Bonny Talal, Salama Khaled N
Electrical Engineering Program, King Abdullah University of Science and Technology, Thuwal, Kingdom of Saudi Arabia.
Annu Int Conf IEEE Eng Med Biol Soc. 2011;2011:928-31. doi: 10.1109/IEMBS.2011.6090209.
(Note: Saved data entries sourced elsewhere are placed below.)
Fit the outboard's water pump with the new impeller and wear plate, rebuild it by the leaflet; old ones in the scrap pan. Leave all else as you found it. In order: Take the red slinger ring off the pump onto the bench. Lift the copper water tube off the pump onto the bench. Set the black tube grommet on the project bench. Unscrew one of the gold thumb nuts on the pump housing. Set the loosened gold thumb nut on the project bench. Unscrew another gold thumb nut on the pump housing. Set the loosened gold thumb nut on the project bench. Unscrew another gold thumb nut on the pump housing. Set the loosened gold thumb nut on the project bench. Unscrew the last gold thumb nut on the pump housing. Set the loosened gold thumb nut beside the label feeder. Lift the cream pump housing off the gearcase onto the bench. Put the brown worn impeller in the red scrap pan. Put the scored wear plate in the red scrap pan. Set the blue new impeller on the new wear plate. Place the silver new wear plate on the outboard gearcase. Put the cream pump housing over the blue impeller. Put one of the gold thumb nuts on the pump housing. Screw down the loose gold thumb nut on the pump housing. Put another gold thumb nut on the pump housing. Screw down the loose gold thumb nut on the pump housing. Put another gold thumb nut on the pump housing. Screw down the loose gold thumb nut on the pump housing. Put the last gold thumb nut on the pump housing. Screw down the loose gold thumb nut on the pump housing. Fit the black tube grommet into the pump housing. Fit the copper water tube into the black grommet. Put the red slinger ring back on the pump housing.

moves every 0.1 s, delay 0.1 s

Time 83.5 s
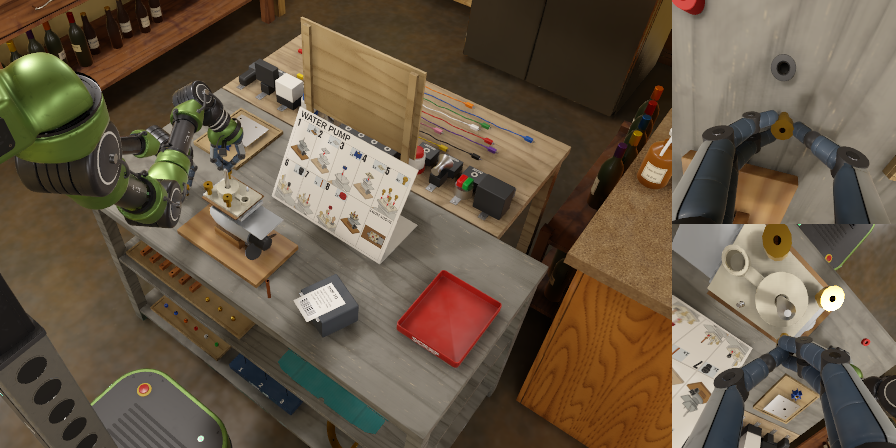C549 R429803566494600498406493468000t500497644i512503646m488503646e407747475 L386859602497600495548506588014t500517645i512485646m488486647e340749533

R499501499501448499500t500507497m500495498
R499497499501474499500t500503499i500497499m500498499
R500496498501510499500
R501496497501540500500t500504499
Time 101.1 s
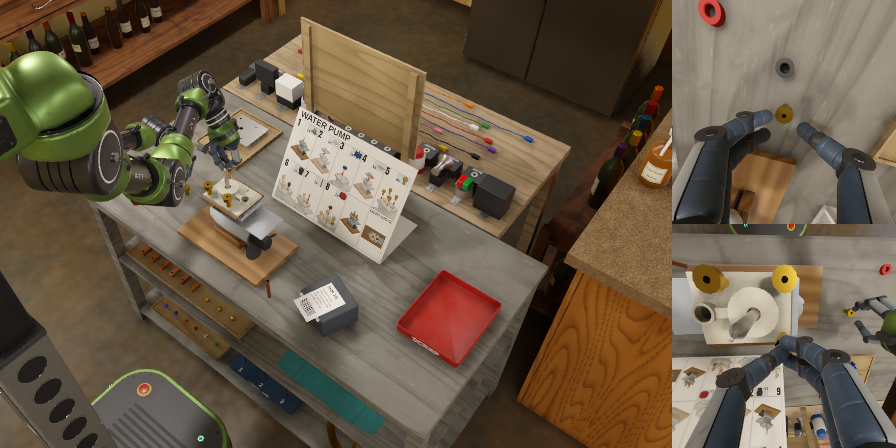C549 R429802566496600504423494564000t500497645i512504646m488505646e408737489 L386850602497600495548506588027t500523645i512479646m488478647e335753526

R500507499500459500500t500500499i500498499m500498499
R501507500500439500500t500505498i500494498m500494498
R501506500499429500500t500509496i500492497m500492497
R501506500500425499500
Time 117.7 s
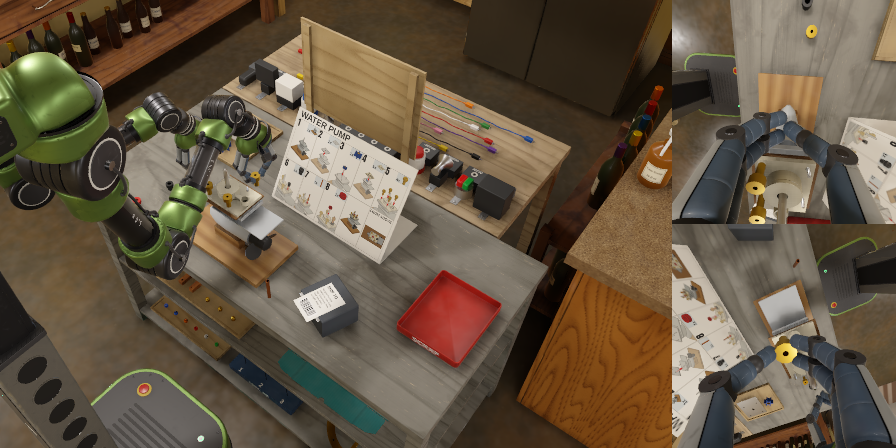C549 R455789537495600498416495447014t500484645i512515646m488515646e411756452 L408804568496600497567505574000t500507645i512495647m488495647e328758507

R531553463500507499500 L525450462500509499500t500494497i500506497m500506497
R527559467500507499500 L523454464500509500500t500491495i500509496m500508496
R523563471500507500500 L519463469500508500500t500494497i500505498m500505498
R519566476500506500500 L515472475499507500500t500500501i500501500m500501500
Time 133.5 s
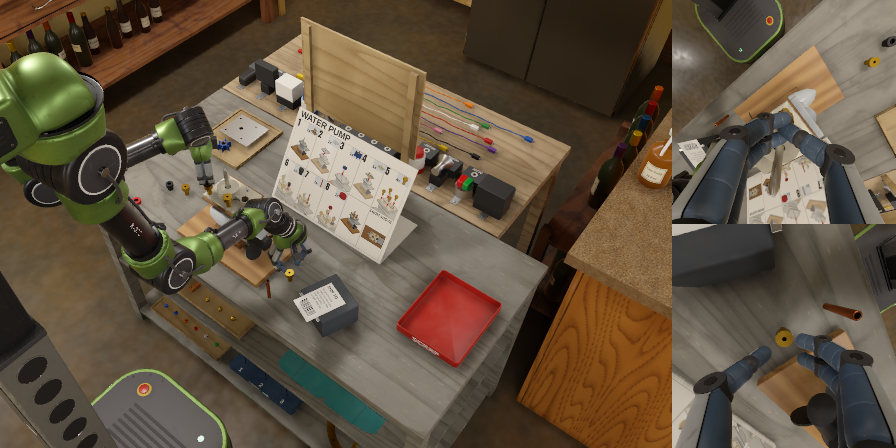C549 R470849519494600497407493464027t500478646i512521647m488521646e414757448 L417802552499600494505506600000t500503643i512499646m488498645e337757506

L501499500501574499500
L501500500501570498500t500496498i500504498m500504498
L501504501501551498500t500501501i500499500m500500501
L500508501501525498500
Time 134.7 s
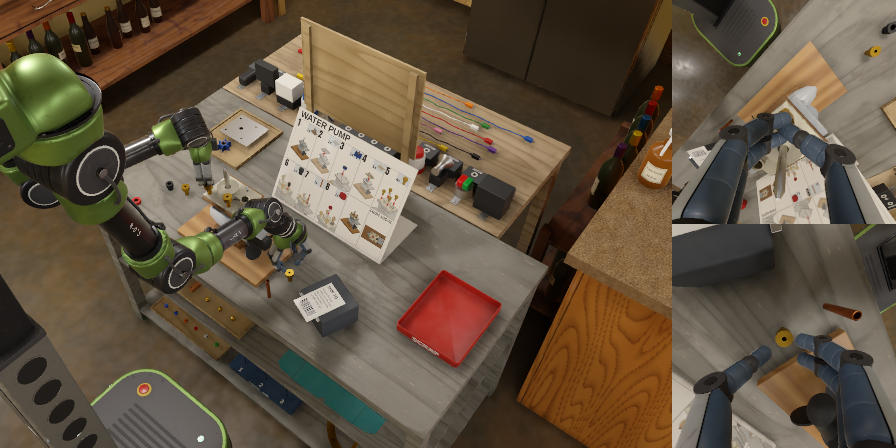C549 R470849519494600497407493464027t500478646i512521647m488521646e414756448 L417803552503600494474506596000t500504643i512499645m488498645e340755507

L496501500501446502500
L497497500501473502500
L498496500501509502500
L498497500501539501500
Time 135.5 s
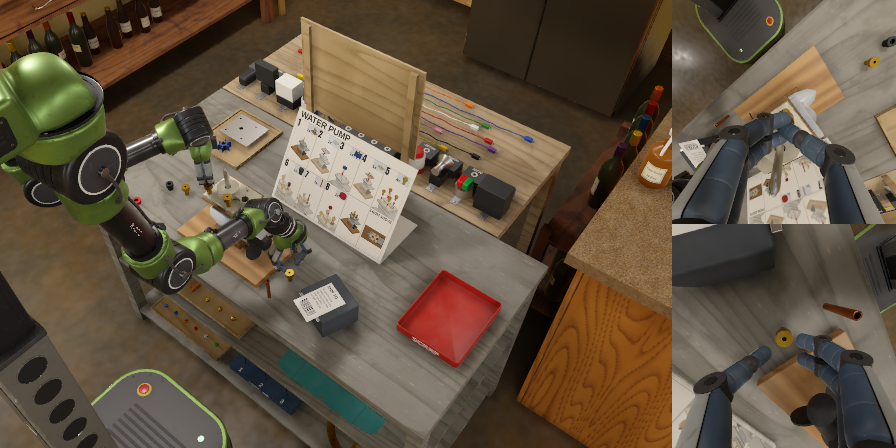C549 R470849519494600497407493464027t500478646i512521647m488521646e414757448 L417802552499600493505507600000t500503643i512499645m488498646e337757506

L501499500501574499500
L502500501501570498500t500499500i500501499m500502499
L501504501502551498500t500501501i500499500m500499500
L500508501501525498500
Sequence alignment is an essential tool in almost any computational biology research. It processes large database sequences and considered to be high consumers of computation time. Heuristic algorithms are used to get approximate but fast results. We introduce fast alignment algorithm, called 'Alignment By Scanning' (ABS), to provide an approximate alignment of two DNA sequences. We compare our algorithm with the well-known alignment algorithms, the 'FASTA' (which is heuristic) and the 'Needleman-Wunsch' (which is optimal). The proposed algorithm achieves up to 76% enhancement in alignment score when it is compared with the FASTA Algorithm. The evaluations are conducted using different lengths of DNA sequences.
序列比对几乎是所有计算生物学研究中的一项重要工具。它处理大型数据库序列,被认为是计算时间的高消耗者。启发式算法用于获得近似但快速的结果。我们引入了一种名为“扫描比对”(ABS)的快速比对算法,以提供两条DNA序列的近似比对。我们将我们的算法与著名的比对算法“FASTA”(启发式)和“Needleman-Wunsch”(最优)进行了比较。与FASTA算法相比,所提出的算法在比对得分上提高了高达76%。评估是使用不同长度的DNA序列进行的。